Motro U, Thomson G
Genetics. 1985 Jul;110(3):525-38. doi: 10.1093/genetics/110.3.525.
The distribution of the number of HLA haplotypes shared by sibs affected with the same HLA-linked disease can be used to obtain information on the genetics of the disease. Since the inception of the use of sib-pair methods for the analysis of the HLA-associated diseases, the question has been raised of how to include families with more than two affected sibs in the sib-pair analysis. This paper presents appropriate weighting schemes.

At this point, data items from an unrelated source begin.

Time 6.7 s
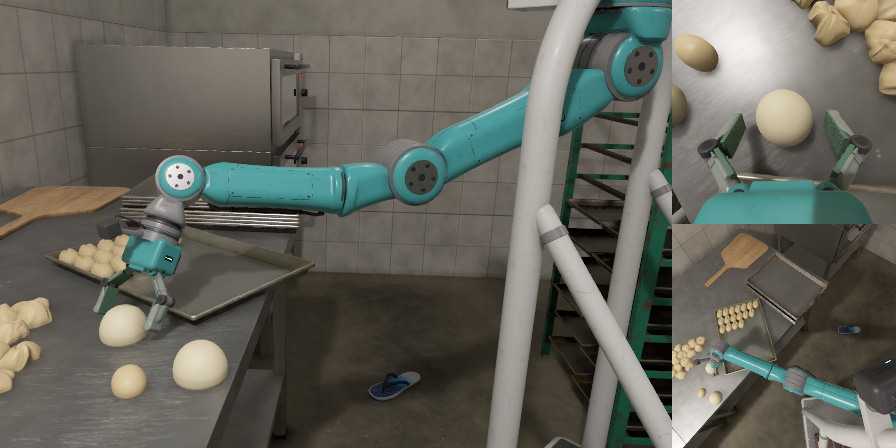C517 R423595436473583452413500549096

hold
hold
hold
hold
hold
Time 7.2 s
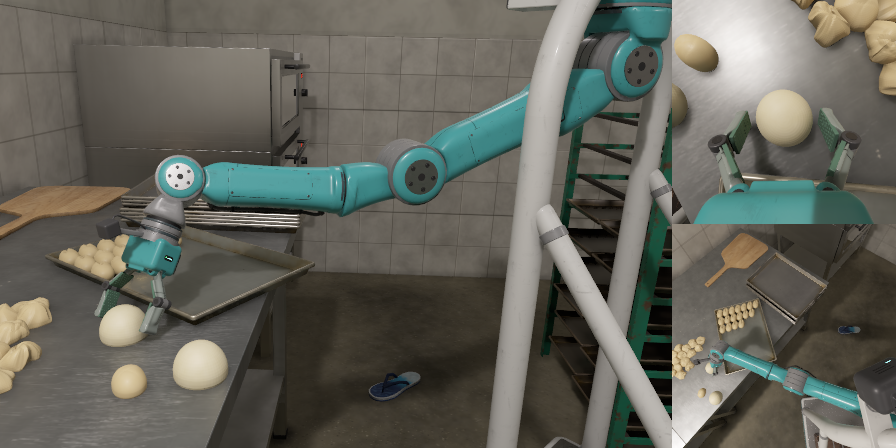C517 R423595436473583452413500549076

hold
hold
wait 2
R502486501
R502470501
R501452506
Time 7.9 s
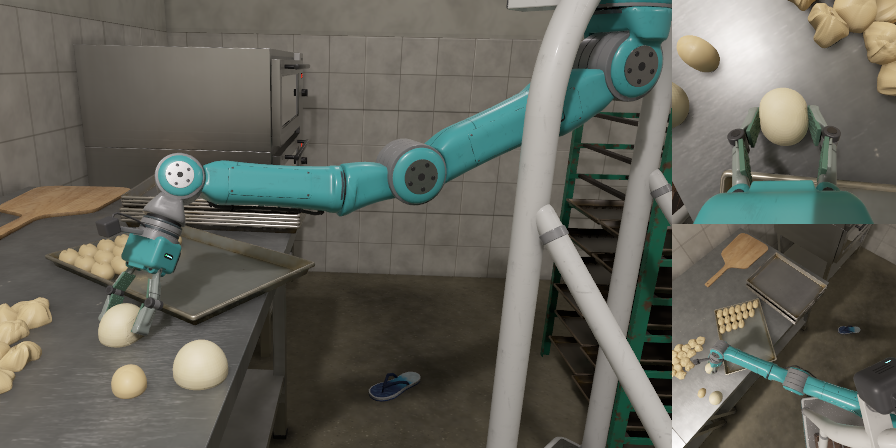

A procedure for estimating the frequency of the disease allele in the general population, under the assumptions of single-allele recessive, additive, dominant and intermediate models, with negligible recombination (theta = 0) between the disease-predisposing gene and the HLA region, and no selective disadvantage of the trait, is also given. Cluster-sampling techniques are used in the analysis.
患有相同HLA相关疾病的同胞所共享的HLA单倍型数量分布可用于获取该疾病遗传学方面的信息。自从开始使用同胞对方法分析HLA相关疾病以来,就出现了如何将有两个以上患病同胞的家庭纳入同胞对分析的问题。本文提出了合适的加权方案。还给出了一种在单等位基因隐性、加性、显性和中间模型假设下,估计疾病等位基因在一般人群中的频率的程序,其中疾病易感基因与HLA区域之间的重组可忽略不计(θ = 0),且该性状无选择劣势。分析中使用了整群抽样技术。